Wieder zu Hause setzte sich Vera in ihr kleines, privates Büro, nahm dreimal ihr Handy auf, legte es wieder hin, blättere in diversen Papieren, schloss die Augen und versuchte, ihre Gedanken in vernünftige Bahnen zu lenken. Sie musste ihre Söhne anrufen. Beide mussten erfahren, wie es Henry ging. Uwe, der Ältere, Introvertierte, verdiente sich die ersten Sporen im väterlichen Unternehmen. Zur Zeit hielt er sich ein paar Tage dienstlich in London auf. Ihn rief sie zuerst an. Lars, der Jüngere, wohnte und arbeitete die meiste Zeit des Jahres in seinem Atelier an der Ostsee. Er war der Fröhliche und Aufgeschlossene in der Familie und Henrys absoluter Liebling. Beide versprachen, sofort nach Hause zu kommen.
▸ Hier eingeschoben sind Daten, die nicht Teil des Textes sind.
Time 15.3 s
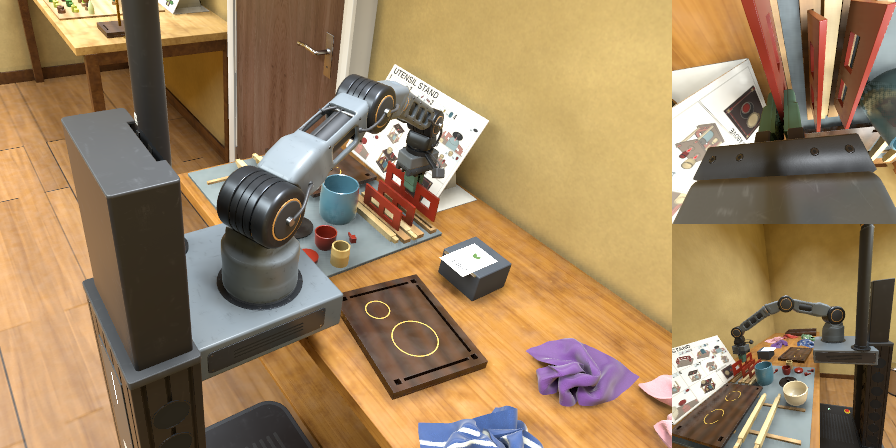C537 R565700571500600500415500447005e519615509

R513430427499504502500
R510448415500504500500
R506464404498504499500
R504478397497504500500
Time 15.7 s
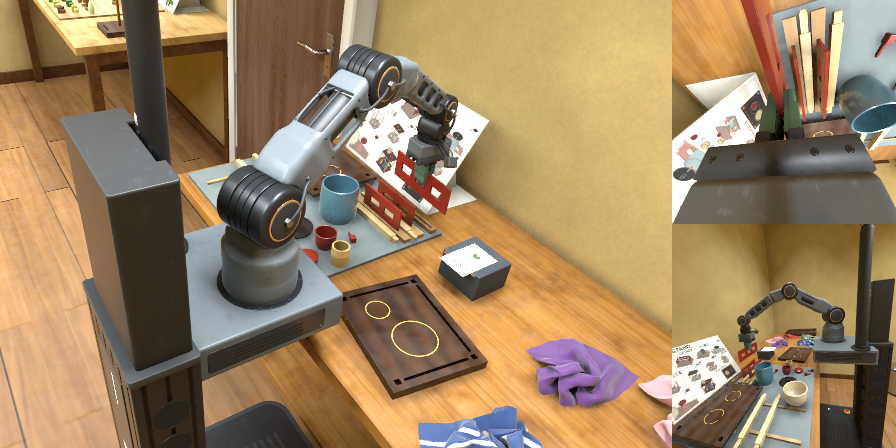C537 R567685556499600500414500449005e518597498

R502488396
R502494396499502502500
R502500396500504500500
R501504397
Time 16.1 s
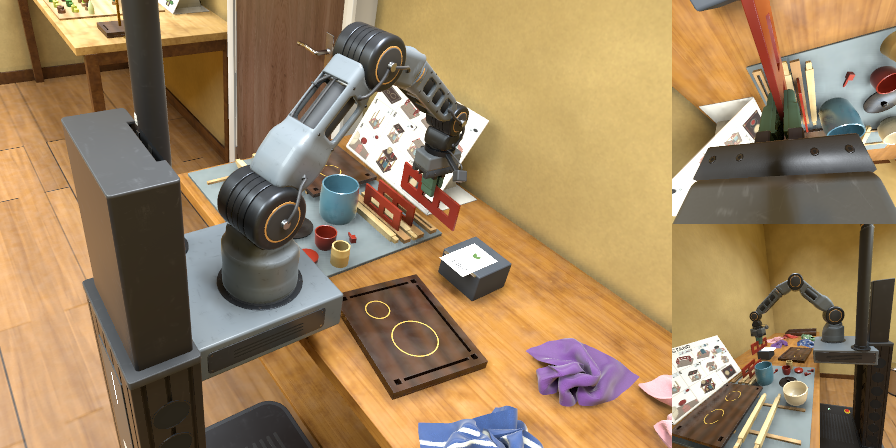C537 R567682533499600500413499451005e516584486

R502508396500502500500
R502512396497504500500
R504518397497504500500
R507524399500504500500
Henry Lengenfeld starb noch in der selben Nacht. Vera rief ihren Anwalt an, der ihr bestätigen konnte, dass sich in jenem Ordner nur eine Kopie des Testamentes befunden hatte. Das Original sei amtlich hinterlegt und die Testamentseröffnung könne in Kürze erfolgen. Bei aller Trauer, Vera lächelte nun wieder. Sie nahm das überraschende Blatt Papier aus dem Ordner. Dieser „letzte Wille“ ihres Mannes würde keinen Schaden anrichten können. Weder bei Uwe, seinem leiblichen Sohn, noch bei Lars, dem Kuckuckskind.
Nicht noch einmal sollte jemand über die Worte stolpern, mit denen sie in jener verhängnisvollen Nacht ihrem Mann nach zwanzig Jahren endlich gebeichtet hatte, dass Lars das Ergebnis einer kreativen, einwöchigen Schreibwerkstatt auf Sylt gewesen war. Ein romantischer Fehltritt. Mehr nicht.